“It may be hard for an egg to turn into a bird: it would be a jolly site harder for it to learn to fly while remaining an egg. We are like eggs at present. And you cannot go on indefinitely being just an ordinary, decent egg. We must be hatched or go bad.” – C.S. Lewis

Change ultimately comes from two places: we are either moving away from something or moving towards something. It is really that simple. If we are happy or content where we are, then we will not alter our condition. Change occurs by pain or pleasure.

Pain Or Pleasure: Does It Make A Difference?

In my experience, sustainable, lasting change comes from moving towards the positive. It comes from wanting to fly, not from trying to avoid “going bad.” Research supports this. The Economic and Social Research Council, for instance, analyzed 129 studies on behavior change strategies. The least successful were those that were based on fear, guilt, or regret. So if you smoke, being afraid to die is not enough to quit. You have to decide that you want to live longer with more energy, healthier skin, hair and teeth, for instance.

Sometimes, it’s a matter of spin. Even if you are moving away from something, looking at it through a positive lens can help you become more motivated. To use our smoking example, if you start exhibiting early signs of heart damage, that might frighten you into quitting. Initially. But how do you sustain that change? By focusing on the improvement in your health, by exercising and doing activities you enjoy without getting winded, by keeping the life you want in your mind rather than looking over your shoulder at the one you want to leave behind.

Learning & Change

A vital component of motivating change is learning. You have to understand the difference between where you are (current reality) and where you could be (your future vision). Closing the gap is necessary to create sustainable change.

Thus, learning and change are different sides of the same coin. You cannot have one without the other. They are so tightly bound together that they could be the same word.

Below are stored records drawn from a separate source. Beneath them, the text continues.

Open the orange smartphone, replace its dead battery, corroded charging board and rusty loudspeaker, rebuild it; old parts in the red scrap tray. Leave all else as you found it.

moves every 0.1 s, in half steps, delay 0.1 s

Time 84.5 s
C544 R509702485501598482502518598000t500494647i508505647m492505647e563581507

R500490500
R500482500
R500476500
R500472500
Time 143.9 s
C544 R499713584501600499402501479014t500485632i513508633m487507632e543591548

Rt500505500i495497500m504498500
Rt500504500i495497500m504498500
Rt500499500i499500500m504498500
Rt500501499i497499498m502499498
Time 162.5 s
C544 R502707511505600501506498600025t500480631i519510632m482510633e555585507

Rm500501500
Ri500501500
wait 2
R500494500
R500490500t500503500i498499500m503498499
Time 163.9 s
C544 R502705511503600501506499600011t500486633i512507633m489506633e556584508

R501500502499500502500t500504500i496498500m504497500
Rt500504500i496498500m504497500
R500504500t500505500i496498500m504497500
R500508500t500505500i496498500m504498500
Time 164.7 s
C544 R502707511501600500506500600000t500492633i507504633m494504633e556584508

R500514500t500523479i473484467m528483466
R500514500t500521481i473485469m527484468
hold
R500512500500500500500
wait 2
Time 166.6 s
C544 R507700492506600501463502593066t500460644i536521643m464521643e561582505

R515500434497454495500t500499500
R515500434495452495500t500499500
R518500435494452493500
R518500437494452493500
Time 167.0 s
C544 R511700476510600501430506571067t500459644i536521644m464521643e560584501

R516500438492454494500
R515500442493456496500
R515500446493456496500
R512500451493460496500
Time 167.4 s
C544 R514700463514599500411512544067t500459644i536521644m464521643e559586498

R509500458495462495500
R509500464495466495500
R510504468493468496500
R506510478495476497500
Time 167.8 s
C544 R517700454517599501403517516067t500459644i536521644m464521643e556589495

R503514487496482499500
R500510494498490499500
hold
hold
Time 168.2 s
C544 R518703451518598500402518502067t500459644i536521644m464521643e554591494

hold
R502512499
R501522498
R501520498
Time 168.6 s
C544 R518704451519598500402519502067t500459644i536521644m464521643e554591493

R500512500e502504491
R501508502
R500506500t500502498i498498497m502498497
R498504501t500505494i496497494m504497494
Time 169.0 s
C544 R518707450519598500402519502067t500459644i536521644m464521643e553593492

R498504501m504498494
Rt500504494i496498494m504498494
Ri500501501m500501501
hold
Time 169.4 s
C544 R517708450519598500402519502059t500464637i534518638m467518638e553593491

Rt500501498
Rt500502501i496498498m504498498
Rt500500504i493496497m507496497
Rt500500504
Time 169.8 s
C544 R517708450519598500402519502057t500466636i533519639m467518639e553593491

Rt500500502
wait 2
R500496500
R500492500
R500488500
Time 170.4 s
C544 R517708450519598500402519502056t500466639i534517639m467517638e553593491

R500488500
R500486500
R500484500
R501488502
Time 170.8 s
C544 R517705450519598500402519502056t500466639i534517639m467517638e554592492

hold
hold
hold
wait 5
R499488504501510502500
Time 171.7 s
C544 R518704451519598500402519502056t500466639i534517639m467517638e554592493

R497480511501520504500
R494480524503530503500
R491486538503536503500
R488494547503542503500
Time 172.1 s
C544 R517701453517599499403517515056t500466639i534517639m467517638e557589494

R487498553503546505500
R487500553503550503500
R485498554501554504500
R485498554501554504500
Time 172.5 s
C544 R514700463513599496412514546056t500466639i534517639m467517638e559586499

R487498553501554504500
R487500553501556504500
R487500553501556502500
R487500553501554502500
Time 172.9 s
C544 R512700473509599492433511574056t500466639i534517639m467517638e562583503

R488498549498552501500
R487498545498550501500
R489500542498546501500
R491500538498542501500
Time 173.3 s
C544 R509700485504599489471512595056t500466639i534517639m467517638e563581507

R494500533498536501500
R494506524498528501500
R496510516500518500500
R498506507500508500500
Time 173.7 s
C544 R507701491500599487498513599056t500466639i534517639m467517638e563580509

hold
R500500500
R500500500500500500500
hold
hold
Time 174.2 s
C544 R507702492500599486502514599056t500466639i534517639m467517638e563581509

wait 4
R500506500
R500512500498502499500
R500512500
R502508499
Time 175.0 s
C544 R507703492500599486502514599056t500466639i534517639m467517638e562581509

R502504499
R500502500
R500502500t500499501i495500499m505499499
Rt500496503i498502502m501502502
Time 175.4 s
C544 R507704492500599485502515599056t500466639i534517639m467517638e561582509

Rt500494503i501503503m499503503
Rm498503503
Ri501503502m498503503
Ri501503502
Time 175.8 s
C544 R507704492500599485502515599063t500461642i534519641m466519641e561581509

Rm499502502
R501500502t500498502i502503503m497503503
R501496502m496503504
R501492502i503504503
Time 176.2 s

Motivating Employees To Make Real Change

As a leader, think about how you can apply this insight and motivate your team. How can you inspire your people to be self-motivated to achieve long-term change? Teach them. (Note: There is actually a small “trap” in those last sentences! You cannot positively motivate anyone. Negatively, yes – punishment can work… short term! People need inspiration, not motivation. It is up to them to provide their own personal motivation, i.e. they have to do it for their reasons, not yours!)

Someone joins a Vistage group, for instance, because they are looking to change and improve their business results. They enter into this education-based environment to learn and apply new strategies, to produce different results. I’ve seen support, feedback and sharing of information in Vistage Peer Groups facilitate phenomenal, true change.

Albert Einstein once said, “We cannot solve our problems with the same thinking we used when we created them.” We need to learn and change, in order to improve. People who are successful with change are those who have a continual thirst for learning, and a willingness to apply that learning to their life and work, derived from an understanding of living, working, and being better.